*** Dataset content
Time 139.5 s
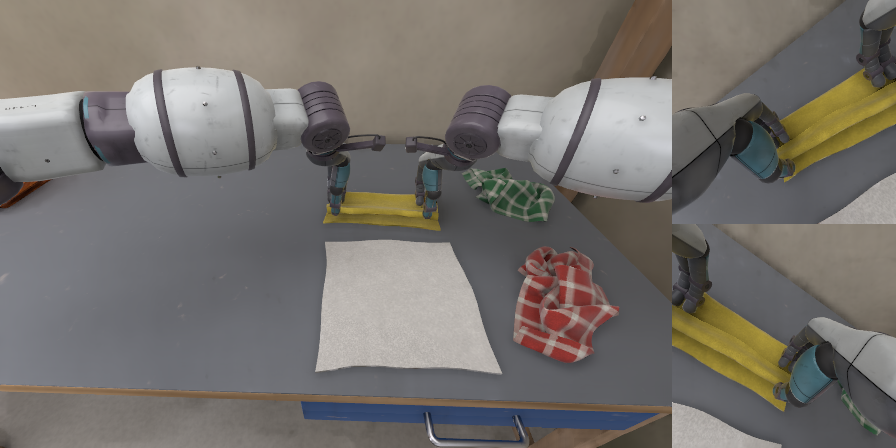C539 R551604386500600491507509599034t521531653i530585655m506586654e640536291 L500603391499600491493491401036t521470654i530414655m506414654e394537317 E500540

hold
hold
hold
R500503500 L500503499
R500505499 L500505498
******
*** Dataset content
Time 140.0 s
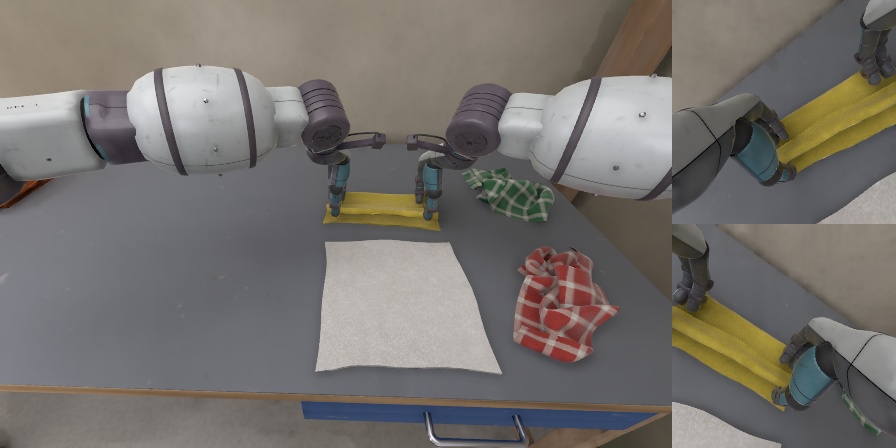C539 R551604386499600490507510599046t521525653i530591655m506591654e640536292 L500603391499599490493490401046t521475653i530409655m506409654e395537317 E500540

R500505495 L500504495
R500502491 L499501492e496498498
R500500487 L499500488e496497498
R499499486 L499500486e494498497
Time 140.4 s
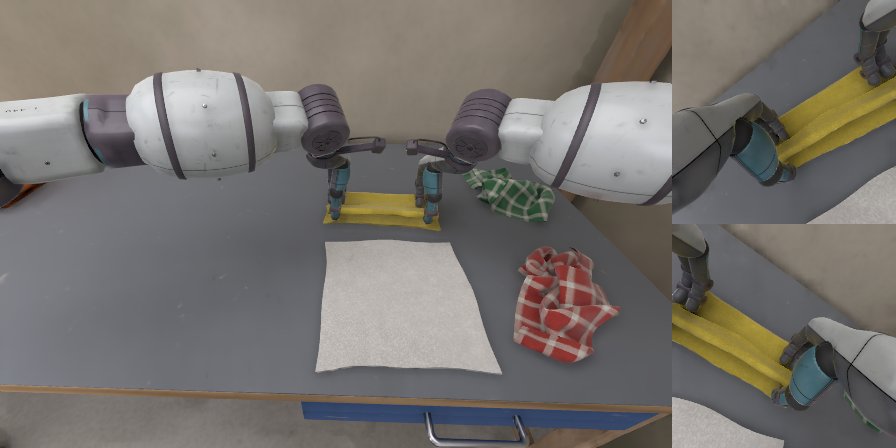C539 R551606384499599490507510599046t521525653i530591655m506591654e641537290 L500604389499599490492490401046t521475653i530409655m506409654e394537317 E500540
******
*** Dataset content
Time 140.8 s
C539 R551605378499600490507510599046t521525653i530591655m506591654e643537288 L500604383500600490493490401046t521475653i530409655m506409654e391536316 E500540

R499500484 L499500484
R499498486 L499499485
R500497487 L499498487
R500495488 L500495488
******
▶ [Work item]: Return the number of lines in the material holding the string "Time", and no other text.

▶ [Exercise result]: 4